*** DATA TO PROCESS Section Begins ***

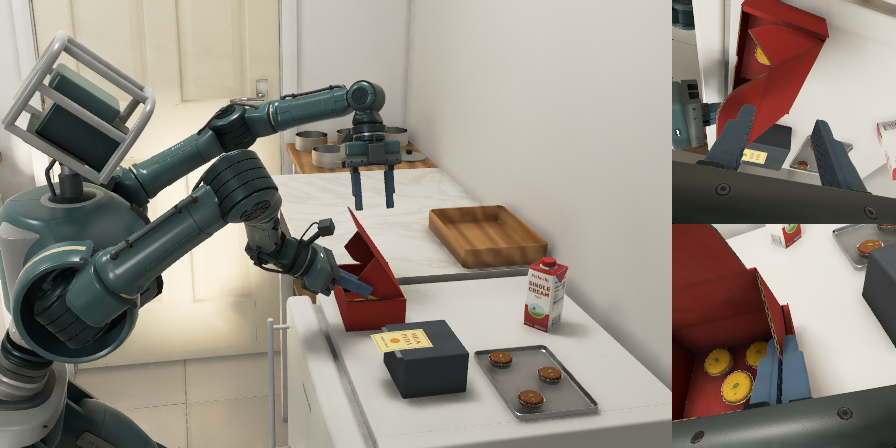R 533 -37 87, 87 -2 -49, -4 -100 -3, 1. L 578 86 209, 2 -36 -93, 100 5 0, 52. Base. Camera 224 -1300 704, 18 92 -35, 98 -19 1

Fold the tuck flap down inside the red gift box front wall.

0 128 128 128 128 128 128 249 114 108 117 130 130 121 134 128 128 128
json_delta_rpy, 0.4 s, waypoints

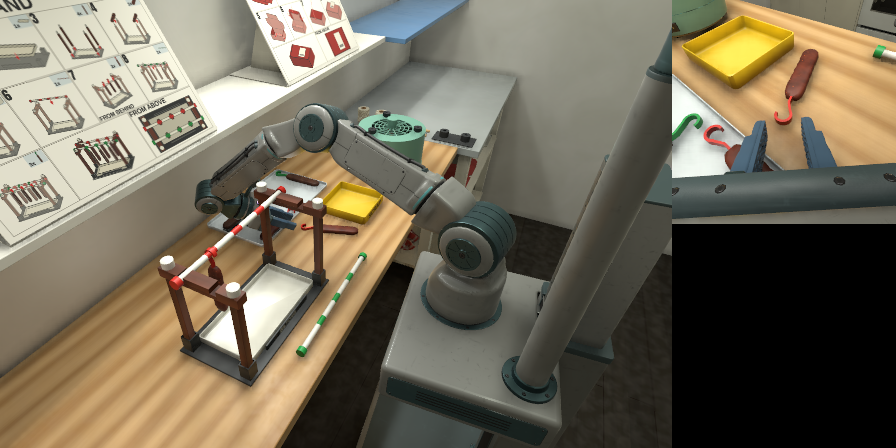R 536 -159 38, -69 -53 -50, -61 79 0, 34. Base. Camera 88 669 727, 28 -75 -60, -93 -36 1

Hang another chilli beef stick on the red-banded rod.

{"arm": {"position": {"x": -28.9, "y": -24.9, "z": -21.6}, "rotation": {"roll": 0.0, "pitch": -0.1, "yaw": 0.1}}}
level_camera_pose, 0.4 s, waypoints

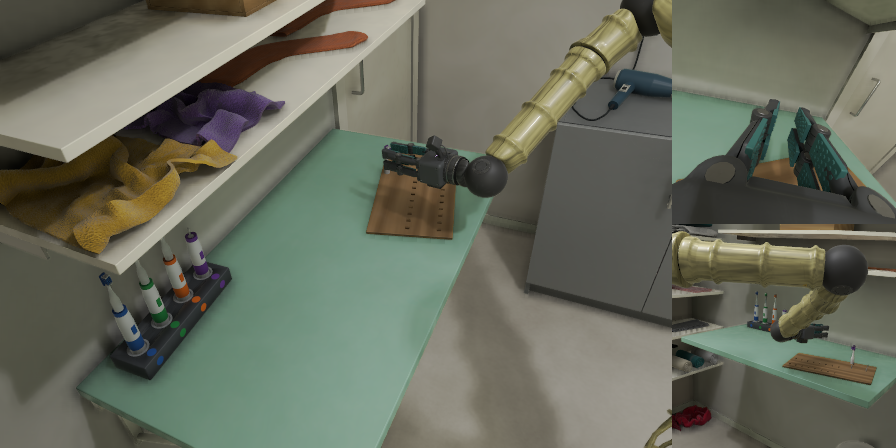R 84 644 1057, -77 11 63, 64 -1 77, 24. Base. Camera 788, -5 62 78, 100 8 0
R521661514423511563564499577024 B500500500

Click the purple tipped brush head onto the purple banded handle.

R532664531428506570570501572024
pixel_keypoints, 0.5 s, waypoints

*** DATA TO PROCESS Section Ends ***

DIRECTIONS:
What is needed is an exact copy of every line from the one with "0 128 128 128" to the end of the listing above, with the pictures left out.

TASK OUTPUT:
0 128 128 128 128 128 128 249 114 108 117 130 130 121 134 128 128 128
json_delta_rpy, 0.4 s, waypoints

R 536 -159 38, -69 -53 -50, -61 79 0, 34. Base. Camera 88 669 727, 28 -75 -60, -93 -36 1

Hang another chilli beef stick on the red-banded rod.

{"arm": {"position": {"x": -28.9, "y": -24.9, "z": -21.6}, "rotation": {"roll": 0.0, "pitch": -0.1, "yaw": 0.1}}}
level_camera_pose, 0.4 s, waypoints

R 84 644 1057, -77 11 63, 64 -1 77, 24. Base. Camera 788, -5 62 78, 100 8 0
R521661514423511563564499577024 B500500500

Click the purple tipped brush head onto the purple banded handle.

R532664531428506570570501572024
pixel_keypoints, 0.5 s, waypoints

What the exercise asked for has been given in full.